Isolating cell-surface glycopeptides. Glycans are selectively oxidized, tagged with biocytin hydrazide, the glycoproteins are digested, the glycopeptides are affinity-purified, and finally the peptides are released for mass spectrometry analysis. Reprinted from Nature Biotechnology.

What defines a cell type? One way to distinguish cell types is by taking advantage of the unique markers found on their surfaces. Traditionally, antibodies have been used for this job. But for the majority of cell-surface proteins, suitable antibodies are not available and only a small number of antibodies can be applied in parallel.

Mass spectrometry–based proteomics technologies can pick up where antibodies fall short. With mass spectrometry, researchers can look at hundreds or thousands of proteins at once, even obtaining quantitative information. The technology is powerful, but often the bottleneck for researchers is in obtaining a clean biochemical preparation of the proteome of only the system of interest.

Bernd Wollscheid of the Institute of Molecular Systems Biology at the Swiss Federal Institute of Technology and Julian Watts of the Institute for Systems Biology in Seattle, together with their team, now describe a strategy to profile the cell-surface proteome. Previous efforts to analyze the cell-surface proteome have met severe challenges in isolating membrane protein fractions and in analyzing hydrophobic transmembrane domains by mass spectrometry. But Wollscheid's group had what he calls a “'sweet' inspiration.” “We thought about what's different about the cell surface, and there's definitely one thing that is special, which is that most proteins at the cell surface are glycosylated,” he says. If they could selectively capture the glycosylated peptides at the cell surface, they reasoned, then profiling via mass spectrometry would be relatively straightforward.

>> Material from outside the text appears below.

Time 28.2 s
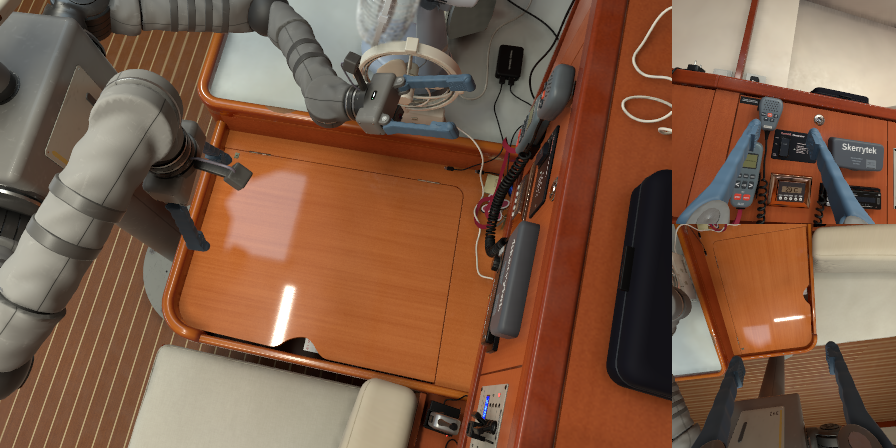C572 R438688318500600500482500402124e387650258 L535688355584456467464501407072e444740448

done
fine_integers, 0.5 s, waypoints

The cell-surface capturing (CSC) strategy they developed to isolate surface N-linked glycopeptides on intact, living cells involves first using a mild oxidation procedure to convert the cis-diol groups found on all glycans to an aldehyde and then labeling with biocytin hydrazide. The labeled peptides are digested and affinity purified, via the biotin moiety, on streptavidin beads. They then thoroughly wash the beads to remove any contaminants and ensure a clean glycopeptide fraction. The peptides are finally released from the beads using an enzyme that snips the glycan off the asparagine residue to which it is attached. In the process of cleavage, asparagine is converted to aspartic acid. This introduction of a mass shift serves two purposes: it can be detected by the mass spectrometer to confirm both the location of the glycosylation site and also that the formerly glycosylated peptide originated from the cell surface.

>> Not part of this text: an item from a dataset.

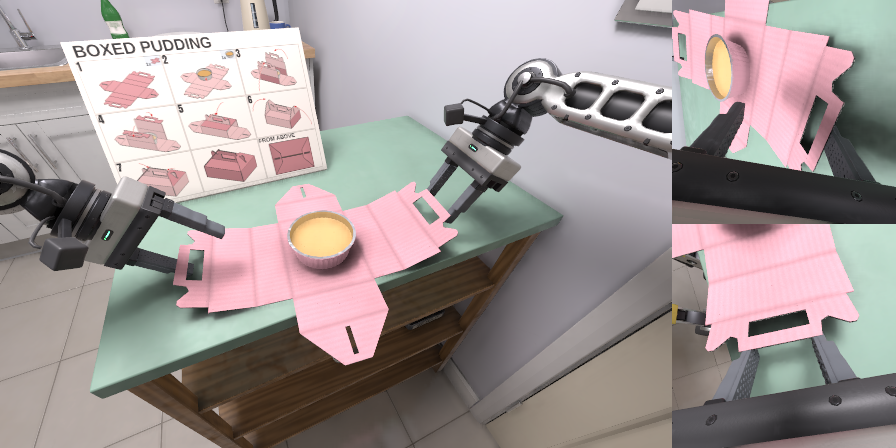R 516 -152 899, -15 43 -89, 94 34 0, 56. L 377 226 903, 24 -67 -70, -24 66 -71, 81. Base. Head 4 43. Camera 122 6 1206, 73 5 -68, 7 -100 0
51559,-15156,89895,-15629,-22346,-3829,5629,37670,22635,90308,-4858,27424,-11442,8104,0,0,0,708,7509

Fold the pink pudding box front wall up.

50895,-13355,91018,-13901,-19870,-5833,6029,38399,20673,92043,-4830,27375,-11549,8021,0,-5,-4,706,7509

Wollscheid's group has used CSC to profile the cell-surface proteomes of several different cell lines as well as primary cells and tissues. They also have combined CSC with quantitative proteomics approaches. In one application, they looked at changes to the T-cell surface glycoproteome as a result of T-cell activation. In another interesting example, they followed how the surface proteome of mouse embryonic stem cells changed as they differentiated into neural progenitor cells. “The question for us is, is the cell different because it has different proteins exposed on the cell surface, or is the cell different because it has the same proteins but in different quantities?” says Wollscheid. “We now have a technology to follow this.” They are currently working on developing an absolute quantitative approach by using proteotypic (unique to a particular protein) peptides as standards, which should greatly increase the sensitivity of the method.

Though proteomics detractors may be tempted to call such experiments 'catalog science', “at the same time, there wasn't much knowledge about the proteins at the cell surface,” explains Wollscheid. “You could spend months and months in the library figuring this out [for a cell of interest] and would probably end up with only a limited amount of information.” Systems biology experiments require multiplexed, quantitative measurements of protein nodes in specific locations over time to reconstruct cellular networks; CSC makes these experiments possible for cell-surface proteins. The group is using their proteomic data to establish a cell-surface protein 'barcode' atlas, which they call Sisyphus. The unique quantitative marker panels they are identifying for different cell types also show promise for the selection and development of new antibodies.

Wollscheid is particularly interested in using the approach to define subtypes of cells of clinical interest, for example, brain cells and brain cancer cells, especially where molecular markers are lacking. But he also sees the approach as being very useful for addressing basic biological questions. “We now have a possibility to really look at cell-surface proteins simultaneously,” he says. “We can now ask how the cell-surface subproteome is changing upon various perturbations, such as drug treatment, and that's the next question we are about to address.”